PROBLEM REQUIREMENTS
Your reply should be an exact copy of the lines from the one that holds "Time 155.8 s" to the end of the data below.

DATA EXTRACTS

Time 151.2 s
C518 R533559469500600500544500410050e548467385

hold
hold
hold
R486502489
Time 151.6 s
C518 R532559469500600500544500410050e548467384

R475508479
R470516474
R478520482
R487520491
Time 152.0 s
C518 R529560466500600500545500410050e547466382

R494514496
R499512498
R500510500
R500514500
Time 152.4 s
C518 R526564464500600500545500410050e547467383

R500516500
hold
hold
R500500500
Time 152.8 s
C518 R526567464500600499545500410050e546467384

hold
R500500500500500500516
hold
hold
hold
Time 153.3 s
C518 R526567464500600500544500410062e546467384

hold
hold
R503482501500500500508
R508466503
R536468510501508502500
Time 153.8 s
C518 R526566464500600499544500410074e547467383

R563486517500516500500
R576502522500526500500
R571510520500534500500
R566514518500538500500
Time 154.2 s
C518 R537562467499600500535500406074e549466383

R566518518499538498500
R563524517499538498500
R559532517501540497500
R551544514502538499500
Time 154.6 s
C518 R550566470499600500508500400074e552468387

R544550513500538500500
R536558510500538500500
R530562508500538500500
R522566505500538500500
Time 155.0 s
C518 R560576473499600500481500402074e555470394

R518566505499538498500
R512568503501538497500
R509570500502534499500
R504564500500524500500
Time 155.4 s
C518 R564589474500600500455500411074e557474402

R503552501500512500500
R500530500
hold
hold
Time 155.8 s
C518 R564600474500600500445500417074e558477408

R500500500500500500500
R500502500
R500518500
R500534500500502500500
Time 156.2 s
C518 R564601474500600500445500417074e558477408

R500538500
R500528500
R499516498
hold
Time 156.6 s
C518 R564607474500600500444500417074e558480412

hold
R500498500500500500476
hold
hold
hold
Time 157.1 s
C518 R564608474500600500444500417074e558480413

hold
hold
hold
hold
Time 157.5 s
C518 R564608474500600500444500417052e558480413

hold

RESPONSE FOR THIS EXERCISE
Time 155.8 s
C518 R564600474500600500445500417074e558477408

R500500500500500500500
R500502500
R500518500
R500534500500502500500
Time 156.2 s
C518 R564601474500600500445500417074e558477408

R500538500
R500528500
R499516498
hold
Time 156.6 s
C518 R564607474500600500444500417074e558480412

hold
R500498500500500500476
hold
hold
hold
Time 157.1 s
C518 R564608474500600500444500417074e558480413

hold
hold
hold
hold
Time 157.5 s
C518 R564608474500600500444500417052e558480413

hold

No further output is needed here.